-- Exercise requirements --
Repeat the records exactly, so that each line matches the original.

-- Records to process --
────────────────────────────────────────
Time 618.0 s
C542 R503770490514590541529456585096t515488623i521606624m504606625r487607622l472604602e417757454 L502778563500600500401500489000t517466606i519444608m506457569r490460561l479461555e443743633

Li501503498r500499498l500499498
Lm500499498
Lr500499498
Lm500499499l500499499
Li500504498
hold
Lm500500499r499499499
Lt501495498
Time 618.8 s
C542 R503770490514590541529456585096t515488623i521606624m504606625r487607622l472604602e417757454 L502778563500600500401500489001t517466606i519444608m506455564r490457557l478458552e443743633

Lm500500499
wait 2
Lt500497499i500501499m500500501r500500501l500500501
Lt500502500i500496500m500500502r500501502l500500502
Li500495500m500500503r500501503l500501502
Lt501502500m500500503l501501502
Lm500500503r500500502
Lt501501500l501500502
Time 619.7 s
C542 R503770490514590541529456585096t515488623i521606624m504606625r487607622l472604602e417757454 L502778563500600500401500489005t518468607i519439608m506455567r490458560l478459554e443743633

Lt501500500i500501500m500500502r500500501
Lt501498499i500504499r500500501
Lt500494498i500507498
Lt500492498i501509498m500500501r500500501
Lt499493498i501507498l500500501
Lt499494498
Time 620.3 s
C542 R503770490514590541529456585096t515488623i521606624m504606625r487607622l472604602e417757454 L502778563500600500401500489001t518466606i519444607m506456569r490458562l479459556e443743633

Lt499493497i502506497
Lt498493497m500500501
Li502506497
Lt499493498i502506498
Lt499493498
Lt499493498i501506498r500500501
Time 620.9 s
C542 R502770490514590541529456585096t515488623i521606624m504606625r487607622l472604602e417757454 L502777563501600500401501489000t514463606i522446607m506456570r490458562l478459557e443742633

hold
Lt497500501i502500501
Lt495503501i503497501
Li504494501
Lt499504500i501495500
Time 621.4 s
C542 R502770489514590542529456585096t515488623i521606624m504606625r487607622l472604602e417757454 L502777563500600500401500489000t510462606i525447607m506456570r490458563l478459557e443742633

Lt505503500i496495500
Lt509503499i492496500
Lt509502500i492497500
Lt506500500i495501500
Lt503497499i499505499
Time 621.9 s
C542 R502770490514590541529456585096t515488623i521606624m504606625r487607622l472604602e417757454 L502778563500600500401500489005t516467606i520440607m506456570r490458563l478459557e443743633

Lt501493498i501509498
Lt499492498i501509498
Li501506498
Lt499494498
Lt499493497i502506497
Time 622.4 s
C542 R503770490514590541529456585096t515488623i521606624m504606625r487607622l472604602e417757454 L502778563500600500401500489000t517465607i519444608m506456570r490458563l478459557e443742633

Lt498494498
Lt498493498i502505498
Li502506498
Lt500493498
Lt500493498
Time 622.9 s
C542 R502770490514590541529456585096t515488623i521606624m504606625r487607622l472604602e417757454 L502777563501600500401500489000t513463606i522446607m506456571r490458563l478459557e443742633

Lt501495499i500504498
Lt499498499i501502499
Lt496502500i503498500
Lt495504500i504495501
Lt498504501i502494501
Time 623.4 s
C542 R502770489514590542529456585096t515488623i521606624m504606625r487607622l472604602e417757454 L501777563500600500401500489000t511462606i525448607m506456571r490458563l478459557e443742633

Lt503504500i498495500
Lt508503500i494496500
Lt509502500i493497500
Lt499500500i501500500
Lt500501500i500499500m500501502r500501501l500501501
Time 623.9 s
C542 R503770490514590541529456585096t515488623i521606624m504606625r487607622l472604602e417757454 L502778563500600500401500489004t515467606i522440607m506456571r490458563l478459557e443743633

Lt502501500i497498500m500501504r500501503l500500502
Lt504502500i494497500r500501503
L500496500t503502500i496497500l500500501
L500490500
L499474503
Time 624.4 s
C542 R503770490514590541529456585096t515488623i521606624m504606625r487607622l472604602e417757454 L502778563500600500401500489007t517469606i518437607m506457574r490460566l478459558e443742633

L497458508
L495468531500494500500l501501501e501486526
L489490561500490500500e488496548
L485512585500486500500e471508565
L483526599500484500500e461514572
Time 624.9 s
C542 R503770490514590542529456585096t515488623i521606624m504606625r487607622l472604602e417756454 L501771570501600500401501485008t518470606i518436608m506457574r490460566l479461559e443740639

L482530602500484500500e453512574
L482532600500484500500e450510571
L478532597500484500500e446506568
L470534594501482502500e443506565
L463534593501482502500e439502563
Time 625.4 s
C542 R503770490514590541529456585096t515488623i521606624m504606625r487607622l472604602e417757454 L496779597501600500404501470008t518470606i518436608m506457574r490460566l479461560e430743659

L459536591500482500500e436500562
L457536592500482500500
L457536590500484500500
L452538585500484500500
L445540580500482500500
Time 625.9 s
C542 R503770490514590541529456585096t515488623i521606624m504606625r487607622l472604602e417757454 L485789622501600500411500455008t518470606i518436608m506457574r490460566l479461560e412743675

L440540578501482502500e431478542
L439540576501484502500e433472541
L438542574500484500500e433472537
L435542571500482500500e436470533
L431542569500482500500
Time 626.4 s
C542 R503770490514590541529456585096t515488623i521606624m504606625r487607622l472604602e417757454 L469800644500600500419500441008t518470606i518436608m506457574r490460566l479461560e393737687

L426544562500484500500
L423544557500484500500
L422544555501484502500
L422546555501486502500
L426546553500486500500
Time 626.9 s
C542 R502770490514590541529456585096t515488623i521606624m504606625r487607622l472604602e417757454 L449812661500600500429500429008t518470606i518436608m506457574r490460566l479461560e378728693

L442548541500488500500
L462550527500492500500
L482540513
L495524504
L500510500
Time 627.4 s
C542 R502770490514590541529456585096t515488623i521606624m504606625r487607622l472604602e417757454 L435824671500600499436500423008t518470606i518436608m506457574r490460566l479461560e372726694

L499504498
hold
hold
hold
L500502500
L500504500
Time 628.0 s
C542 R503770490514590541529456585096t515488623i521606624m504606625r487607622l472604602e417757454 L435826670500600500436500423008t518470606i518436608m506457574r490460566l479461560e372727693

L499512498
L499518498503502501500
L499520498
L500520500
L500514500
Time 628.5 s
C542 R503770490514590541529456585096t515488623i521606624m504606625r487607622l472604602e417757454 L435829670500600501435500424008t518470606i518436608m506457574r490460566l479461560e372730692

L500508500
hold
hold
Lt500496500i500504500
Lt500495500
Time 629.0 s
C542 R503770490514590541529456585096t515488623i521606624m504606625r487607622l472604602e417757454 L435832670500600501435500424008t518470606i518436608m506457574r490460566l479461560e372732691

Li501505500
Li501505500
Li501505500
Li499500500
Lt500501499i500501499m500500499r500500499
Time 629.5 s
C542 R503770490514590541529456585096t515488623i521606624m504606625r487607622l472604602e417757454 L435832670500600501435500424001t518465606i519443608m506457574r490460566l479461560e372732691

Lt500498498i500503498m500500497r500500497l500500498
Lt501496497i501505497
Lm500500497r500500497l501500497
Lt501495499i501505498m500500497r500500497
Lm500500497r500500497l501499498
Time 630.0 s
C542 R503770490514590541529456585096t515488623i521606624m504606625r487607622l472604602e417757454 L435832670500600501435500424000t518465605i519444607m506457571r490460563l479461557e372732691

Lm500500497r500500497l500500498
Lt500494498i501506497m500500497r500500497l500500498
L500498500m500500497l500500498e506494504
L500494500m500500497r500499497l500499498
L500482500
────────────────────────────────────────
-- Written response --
Time 618.0 s
C542 R503770490514590541529456585096t515488623i521606624m504606625r487607622l472604602e417757454 L502778563500600500401500489000t517466606i519444608m506457569r490460561l479461555e443743633

Li501503498r500499498l500499498
Lm500499498
Lr500499498
Lm500499499l500499499
Li500504498
hold
Lm500500499r499499499
Lt501495498
Time 618.8 s
C542 R503770490514590541529456585096t515488623i521606624m504606625r487607622l472604602e417757454 L502778563500600500401500489001t517466606i519444608m506455564r490457557l478458552e443743633

Lm500500499
wait 2
Lt500497499i500501499m500500501r500500501l500500501
Lt500502500i500496500m500500502r500501502l500500502
Li500495500m500500503r500501503l500501502
Lt501502500m500500503l501501502
Lm500500503r500500502
Lt501501500l501500502
Time 619.7 s
C542 R503770490514590541529456585096t515488623i521606624m504606625r487607622l472604602e417757454 L502778563500600500401500489005t518468607i519439608m506455567r490458560l478459554e443743633

Lt501500500i500501500m500500502r500500501
Lt501498499i500504499r500500501
Lt500494498i500507498
Lt500492498i501509498m500500501r500500501
Lt499493498i501507498l500500501
Lt499494498
Time 620.3 s
C542 R503770490514590541529456585096t515488623i521606624m504606625r487607622l472604602e417757454 L502778563500600500401500489001t518466606i519444607m506456569r490458562l479459556e443743633

Lt499493497i502506497
Lt498493497m500500501
Li502506497
Lt499493498i502506498
Lt499493498
Lt499493498i501506498r500500501
Time 620.9 s
C542 R502770490514590541529456585096t515488623i521606624m504606625r487607622l472604602e417757454 L502777563501600500401501489000t514463606i522446607m506456570r490458562l478459557e443742633

hold
Lt497500501i502500501
Lt495503501i503497501
Li504494501
Lt499504500i501495500
Time 621.4 s
C542 R502770489514590542529456585096t515488623i521606624m504606625r487607622l472604602e417757454 L502777563500600500401500489000t510462606i525447607m506456570r490458563l478459557e443742633

Lt505503500i496495500
Lt509503499i492496500
Lt509502500i492497500
Lt506500500i495501500
Lt503497499i499505499
Time 621.9 s
C542 R502770490514590541529456585096t515488623i521606624m504606625r487607622l472604602e417757454 L502778563500600500401500489005t516467606i520440607m506456570r490458563l478459557e443743633

Lt501493498i501509498
Lt499492498i501509498
Li501506498
Lt499494498
Lt499493497i502506497
Time 622.4 s
C542 R503770490514590541529456585096t515488623i521606624m504606625r487607622l472604602e417757454 L502778563500600500401500489000t517465607i519444608m506456570r490458563l478459557e443742633

Lt498494498
Lt498493498i502505498
Li502506498
Lt500493498
Lt500493498
Time 622.9 s
C542 R502770490514590541529456585096t515488623i521606624m504606625r487607622l472604602e417757454 L502777563501600500401500489000t513463606i522446607m506456571r490458563l478459557e443742633

Lt501495499i500504498
Lt499498499i501502499
Lt496502500i503498500
Lt495504500i504495501
Lt498504501i502494501
Time 623.4 s
C542 R502770489514590542529456585096t515488623i521606624m504606625r487607622l472604602e417757454 L501777563500600500401500489000t511462606i525448607m506456571r490458563l478459557e443742633

Lt503504500i498495500
Lt508503500i494496500
Lt509502500i493497500
Lt499500500i501500500
Lt500501500i500499500m500501502r500501501l500501501
Time 623.9 s
C542 R503770490514590541529456585096t515488623i521606624m504606625r487607622l472604602e417757454 L502778563500600500401500489004t515467606i522440607m506456571r490458563l478459557e443743633

Lt502501500i497498500m500501504r500501503l500500502
Lt504502500i494497500r500501503
L500496500t503502500i496497500l500500501
L500490500
L499474503
Time 624.4 s
C542 R503770490514590541529456585096t515488623i521606624m504606625r487607622l472604602e417757454 L502778563500600500401500489007t517469606i518437607m506457574r490460566l478459558e443742633

L497458508
L495468531500494500500l501501501e501486526
L489490561500490500500e488496548
L485512585500486500500e471508565
L483526599500484500500e461514572
Time 624.9 s
C542 R503770490514590542529456585096t515488623i521606624m504606625r487607622l472604602e417756454 L501771570501600500401501485008t518470606i518436608m506457574r490460566l479461559e443740639

L482530602500484500500e453512574
L482532600500484500500e450510571
L478532597500484500500e446506568
L470534594501482502500e443506565
L463534593501482502500e439502563
Time 625.4 s
C542 R503770490514590541529456585096t515488623i521606624m504606625r487607622l472604602e417757454 L496779597501600500404501470008t518470606i518436608m506457574r490460566l479461560e430743659

L459536591500482500500e436500562
L457536592500482500500
L457536590500484500500
L452538585500484500500
L445540580500482500500
Time 625.9 s
C542 R503770490514590541529456585096t515488623i521606624m504606625r487607622l472604602e417757454 L485789622501600500411500455008t518470606i518436608m506457574r490460566l479461560e412743675

L440540578501482502500e431478542
L439540576501484502500e433472541
L438542574500484500500e433472537
L435542571500482500500e436470533
L431542569500482500500
Time 626.4 s
C542 R503770490514590541529456585096t515488623i521606624m504606625r487607622l472604602e417757454 L469800644500600500419500441008t518470606i518436608m506457574r490460566l479461560e393737687

L426544562500484500500
L423544557500484500500
L422544555501484502500
L422546555501486502500
L426546553500486500500
Time 626.9 s
C542 R502770490514590541529456585096t515488623i521606624m504606625r487607622l472604602e417757454 L449812661500600500429500429008t518470606i518436608m506457574r490460566l479461560e378728693

L442548541500488500500
L462550527500492500500
L482540513
L495524504
L500510500
Time 627.4 s
C542 R502770490514590541529456585096t515488623i521606624m504606625r487607622l472604602e417757454 L435824671500600499436500423008t518470606i518436608m506457574r490460566l479461560e372726694

L499504498
hold
hold
hold
L500502500
L500504500
Time 628.0 s
C542 R503770490514590541529456585096t515488623i521606624m504606625r487607622l472604602e417757454 L435826670500600500436500423008t518470606i518436608m506457574r490460566l479461560e372727693

L499512498
L499518498503502501500
L499520498
L500520500
L500514500
Time 628.5 s
C542 R503770490514590541529456585096t515488623i521606624m504606625r487607622l472604602e417757454 L435829670500600501435500424008t518470606i518436608m506457574r490460566l479461560e372730692

L500508500
hold
hold
Lt500496500i500504500
Lt500495500
Time 629.0 s
C542 R503770490514590541529456585096t515488623i521606624m504606625r487607622l472604602e417757454 L435832670500600501435500424008t518470606i518436608m506457574r490460566l479461560e372732691

Li501505500
Li501505500
Li501505500
Li499500500
Lt500501499i500501499m500500499r500500499
Time 629.5 s
C542 R503770490514590541529456585096t515488623i521606624m504606625r487607622l472604602e417757454 L435832670500600501435500424001t518465606i519443608m506457574r490460566l479461560e372732691

Lt500498498i500503498m500500497r500500497l500500498
Lt501496497i501505497
Lm500500497r500500497l501500497
Lt501495499i501505498m500500497r500500497
Lm500500497r500500497l501499498
Time 630.0 s
C542 R503770490514590541529456585096t515488623i521606624m504606625r487607622l472604602e417757454 L435832670500600501435500424000t518465605i519444607m506457571r490460563l479461557e372732691

Lm500500497r500500497l500500498
Lt500494498i501506497m500500497r500500497l500500498
L500498500m500500497l500500498e506494504
L500494500m500500497r500499497l500499498
L500482500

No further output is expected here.